An implied-in-fact contract is "a true contract, containing all necessarily elements of a binding agreement; it differs from other contracts only in that it has not been committed to writing or stated orally in express terms, but rather is inferred from the conduct of the parties in the milieu in which they dealt." A.E.I. Music Network, Inc. v. Bus. Computers, Inc., 290 F.3d 952, 956 (7th Cir. 2002) (internal quotation marks and citation omitted). A claim for breach of an implied-in-fact contract requires a basis to infer a mutual intention to contract. Id. For instance, an intention to pay for a newspaper that one takes from a store is commonly inferred. Id. "Were there no basis for inferring an intention to pay, there would be no contract." Id.

Ciszewski states that Denny's offered its meals for sale and that he accepted its offer to contract for the purchase of those meals. He contends that Denny's intention to be bound to serve meals that are safe to eat is implicit in this contract because consumers reasonably expect restaurants to sell meals that are safe for human consumption. Ciszewski contends that by providing meals that contain unsafe amounts of sodium, Denny's breached their implied contract.

Ciszewski does not allege, however, that any given Denny's meal is unsafe in and of itself.
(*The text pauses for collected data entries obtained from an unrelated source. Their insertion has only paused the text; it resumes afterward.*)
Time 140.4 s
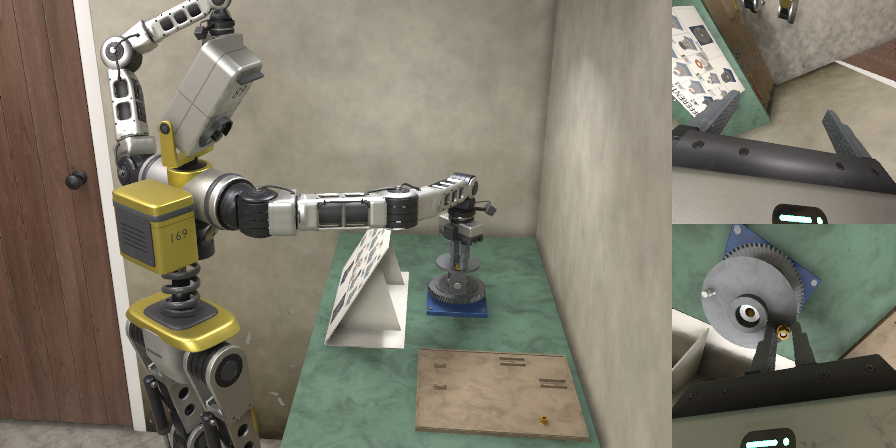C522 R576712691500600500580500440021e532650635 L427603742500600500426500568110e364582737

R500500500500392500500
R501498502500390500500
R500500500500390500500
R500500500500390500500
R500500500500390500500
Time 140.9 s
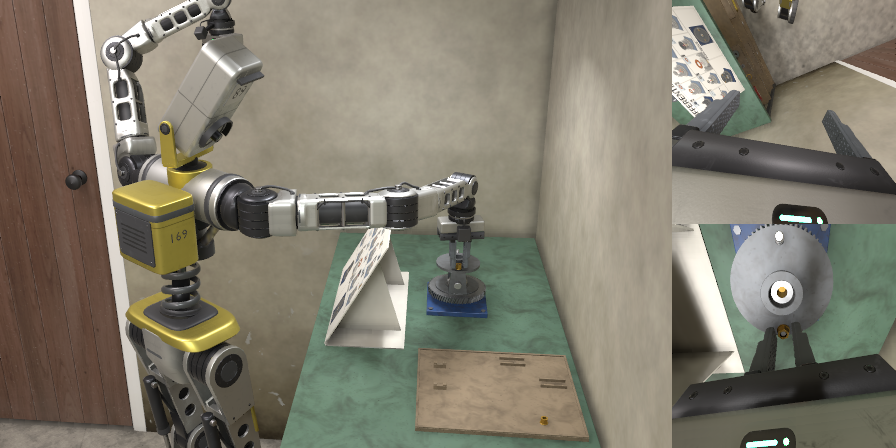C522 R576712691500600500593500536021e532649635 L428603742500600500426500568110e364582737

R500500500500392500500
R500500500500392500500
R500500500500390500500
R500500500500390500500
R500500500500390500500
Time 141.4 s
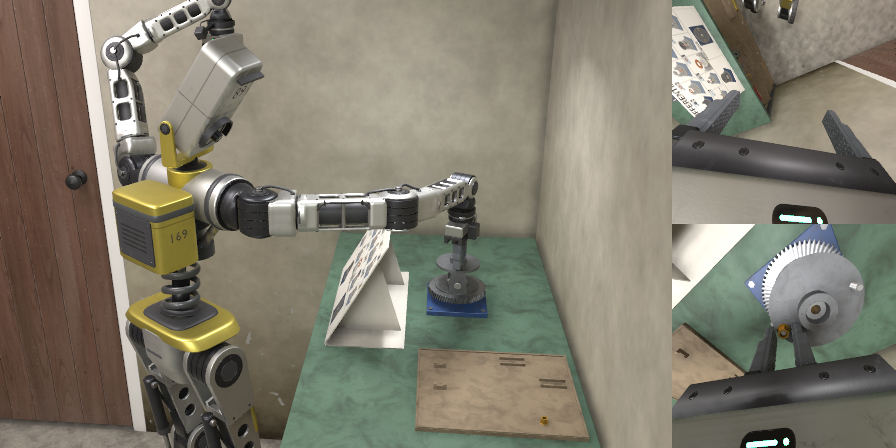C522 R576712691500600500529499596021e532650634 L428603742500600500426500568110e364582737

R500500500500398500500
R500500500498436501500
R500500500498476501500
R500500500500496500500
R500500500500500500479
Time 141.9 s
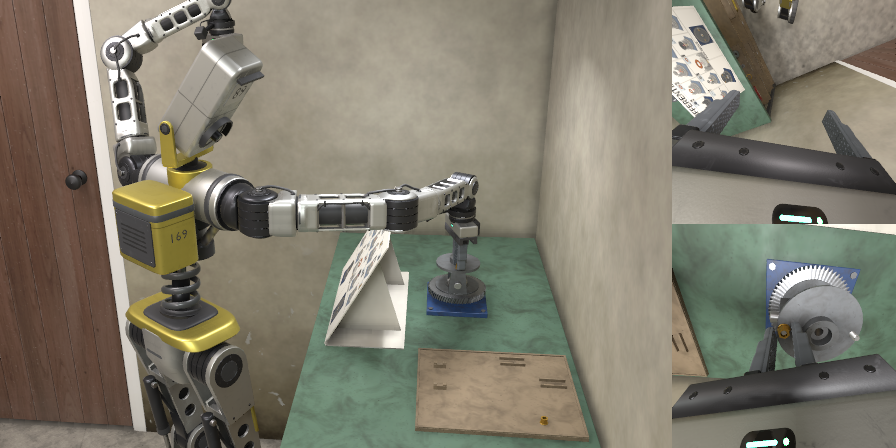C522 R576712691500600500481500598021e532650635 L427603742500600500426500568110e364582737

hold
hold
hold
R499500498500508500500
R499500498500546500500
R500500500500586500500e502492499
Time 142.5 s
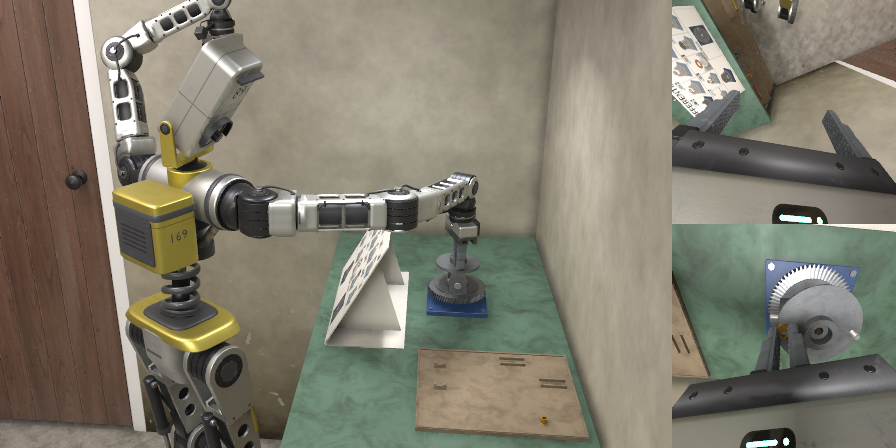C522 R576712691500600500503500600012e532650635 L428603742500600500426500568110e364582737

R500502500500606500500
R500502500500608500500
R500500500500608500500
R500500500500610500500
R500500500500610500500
To put it another way, he does not allege that exceeding the CDC- recommended maximum for a day, or several days, in a single meal is by itself unsafe.*fn3

Thus assuming for purposes of discussion that a restaurant impliedly contracts with its customers that the food it sells is safe for consumption, he has not adequately alleged a breach of that contract. And Ciszewski does not allege or argue anything that would support a contention that Denny's enters into an implied contract to sell only meals that contain less than a particular amount of sodium. See Brody v. Finch Univ. of Health Scis./The Chi. Med. Sch., 298 Ill. App. 3d 146, 154, 698 N.E.2d 257, 265 (1998) (a contract is implied-in-fact "where circumstances under common understanding show a mutual intent to contract."); see also Nissan N. Am., Inc. v. Jim M'Lady Oldsmobile, Inc., 486 F.3d 989, 996 (7th Cir. 2007) (an implied contract requires "the plaintiff [to] show a mutual intent to contract, a meeting of the minds.").

IV. Accounting

In Illinois, the equitable relief of an accounting requires "the absence of an adequate remedy at law. In addition, . . . the plaintiff must allege at least one of the following: (1) a breach of a fiduciary relationship, (2) a need for discovery, (3) fraud, or (4) the existence of mutual accounts which are of complex nature." Kempner Mobile Elecs., Inc. v. Southwestern Bell Mobile Sys., 428 F.3d 706, 715 (7th Cir. 2005) (internal citations omitted). Because Ciszewski's ICFA claim does not survive Denny's motion to dismiss, he cannot maintain a claim for an accounting.


For the foregoing reasons, the Court grants defendant's motion to dismiss [docket no. 21]. The dismissal will convert to a final judgment of dismissal with prejudice unless Ciszewski files, by April 27, 2010, a proposed amended complaint that states one or more viable claims. The case is set for a status hearing on April 27, 2010 at 9:30 a.m.